Mapping the Way to Higher Fish Yields
Despite the 20-knot northeast wind whipping up the Spanish moss and gusting across the sandy pine-and-scrub flats outside the bunkhouse window at the isolated marine research lab, the lunchers at the communal table inside are in fine fettle.
Much of the mealtime banter at the lab near Aurora is science-related, but it’s easy to tell that the two men tormenting each other — Craig Sullivan and Ron Hodson — actually are good friends.

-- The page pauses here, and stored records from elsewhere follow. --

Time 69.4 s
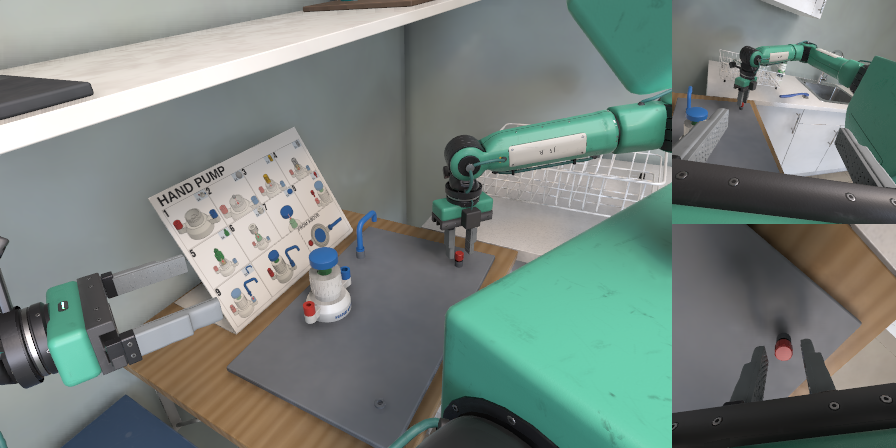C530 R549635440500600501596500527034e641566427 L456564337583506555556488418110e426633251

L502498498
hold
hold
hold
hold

The two longtime North Carolina Sea Grant researchers obviously enjoy hurling salty epithets across their plates or muttering asides into their sodas. Their good moods are infectious, and they have reason to celebrate. After more than 20 years of studies that another team member tagged “extreme research,” the two scientists are nearing a lifelong research goal.

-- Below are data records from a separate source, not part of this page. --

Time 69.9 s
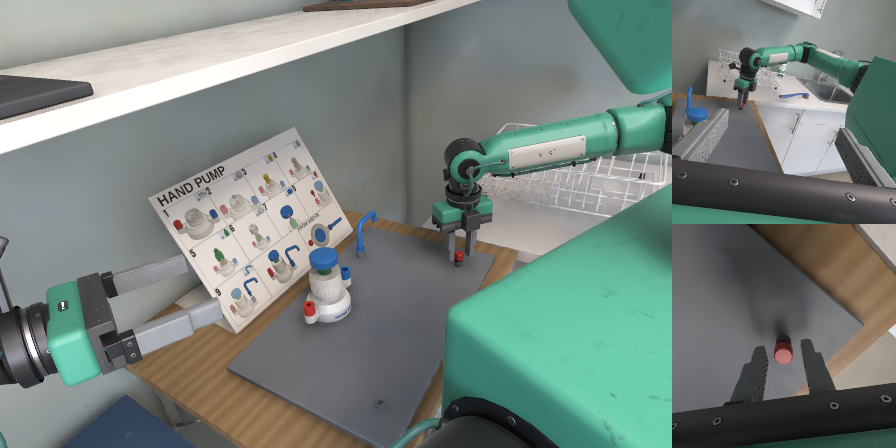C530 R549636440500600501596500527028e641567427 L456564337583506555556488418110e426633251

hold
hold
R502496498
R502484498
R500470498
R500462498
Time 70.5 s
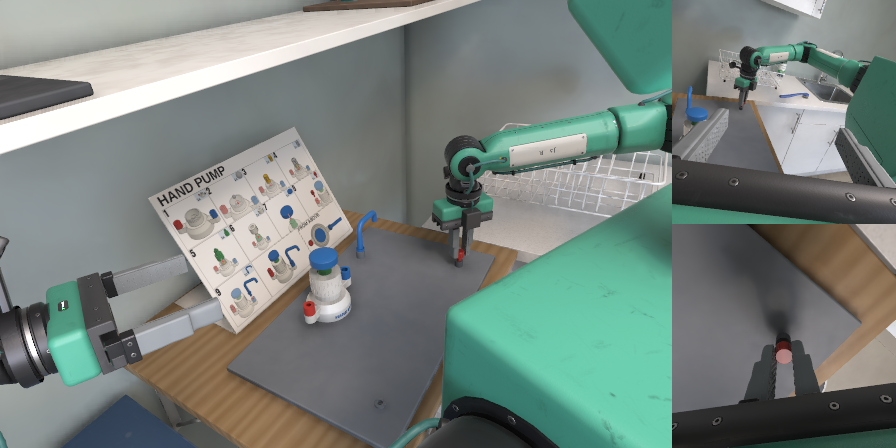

Sullivan, a North Carolina State University biologist and his team, including Hodson who continues to participate in research since retiring as North Carolina Sea Grant director in 2006, recently completed a genomic map of the striped bass. This is the first map for any non-salmonid marine species farmed in the United States, and, as such, is a big deal.
“Maps” are crucial to the success of selective breeding, in this case, the commercial breeding of the hybrid striped bass. Crossing, or interbreeding, two wild bass types — striped and white — produces the hybrid striped bass, a major component of North Carolina’s multimillion-dollar aquaculture industry.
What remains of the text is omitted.